Sun Oct 5 15:56:13 EDT 2003

Kenny Tilton
> Not?:
>
> (defun quadratic (a b c)
>    (let ((rad (sqrt (- (* b b) (* 4 a c)))))
>      (mapcar (lambda (plus-or-minus)
>                (/ (funcall plus-or-minus (- b) rad) (+ a a)))
>        '(+ -))))
>
> :)

Indeed no, I don't suspect most people write it this way.

Also, as Robin Becker pointed out in this branch, the above
equation fails numerically for several cases, when intermediate
terms are too large for floats or when there's a b*b is very
much greater than 4*a*c.

> Well it was a bad example because it does require two similar
> calculations which can be done /faster/ by pre-computing shared
> components.

It was a bad example because it can have two return values.

> But then the flattening is about performance

That's not relevant.  That's why I said "possibly."
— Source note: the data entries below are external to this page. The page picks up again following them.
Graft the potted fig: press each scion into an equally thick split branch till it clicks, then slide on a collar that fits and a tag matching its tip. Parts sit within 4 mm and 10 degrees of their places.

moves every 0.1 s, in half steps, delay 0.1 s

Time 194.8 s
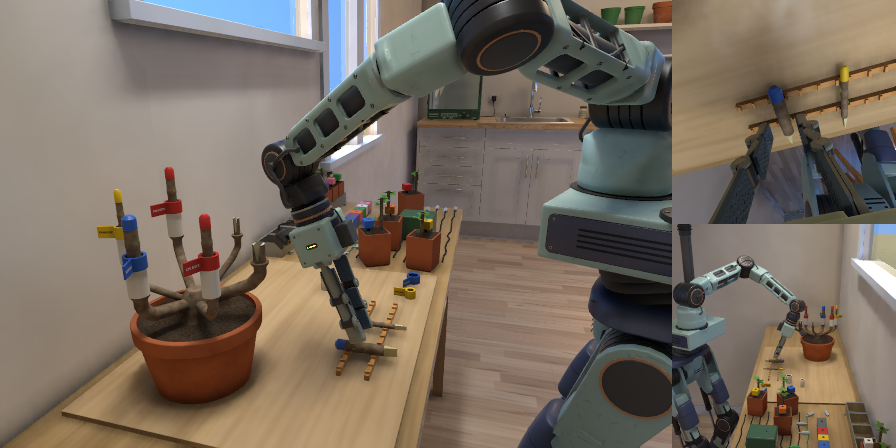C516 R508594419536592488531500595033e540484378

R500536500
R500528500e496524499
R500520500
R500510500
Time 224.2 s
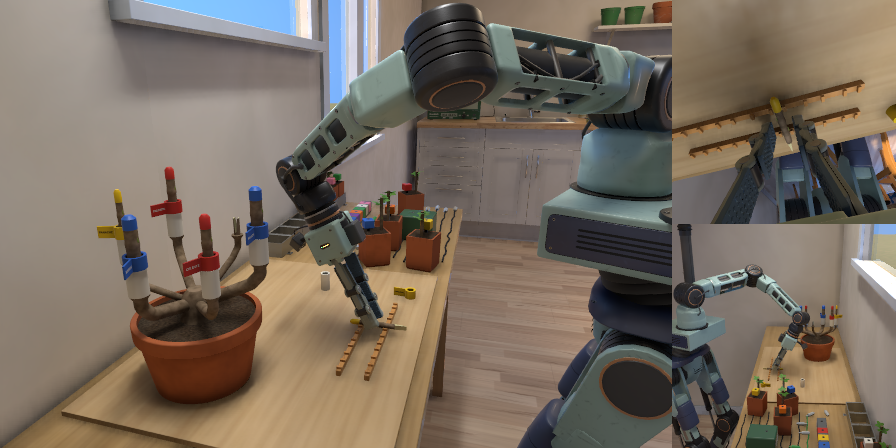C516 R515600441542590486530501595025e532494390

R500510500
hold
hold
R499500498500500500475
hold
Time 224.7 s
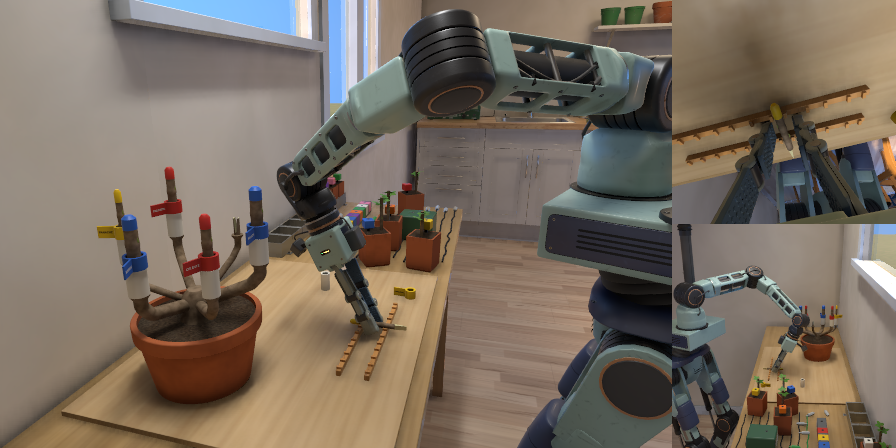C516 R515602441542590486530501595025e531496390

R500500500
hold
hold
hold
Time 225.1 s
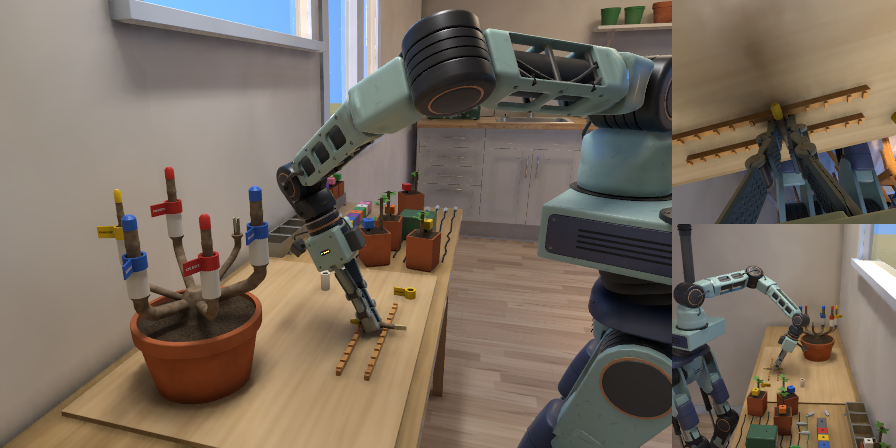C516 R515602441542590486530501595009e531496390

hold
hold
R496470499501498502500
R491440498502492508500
> and the subject is whether deeply nested forms are in fact
> simpler than flattened sequences where the algorithm
> itself would be drawn as a tree.

You said your enlightenment came from analogy to
math, where writing everything as one expression is
better than writing things in different parts.  I objected,
saying that math also uses ways to remove deep
hierarchies, including ways to flatten those equations.
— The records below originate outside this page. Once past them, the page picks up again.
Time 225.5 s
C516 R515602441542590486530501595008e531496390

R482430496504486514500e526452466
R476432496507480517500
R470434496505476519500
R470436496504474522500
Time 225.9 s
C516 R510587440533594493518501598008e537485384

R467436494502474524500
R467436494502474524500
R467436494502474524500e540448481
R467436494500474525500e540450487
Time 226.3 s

It is not changing the subject.  It is a rebuttal to one of
your justifications and an attempt at doing a comparison
with other fields, to bring in my view that there is a
balance between flat and deep, and the choice of
where the different tradeoffs are made is the essense
of the Zen of Python ... or of any other field of endevour.

> No! Those are like subroutines; they do not flatten, they create call
> trees, hiding and encapsulating the details of subcomputations.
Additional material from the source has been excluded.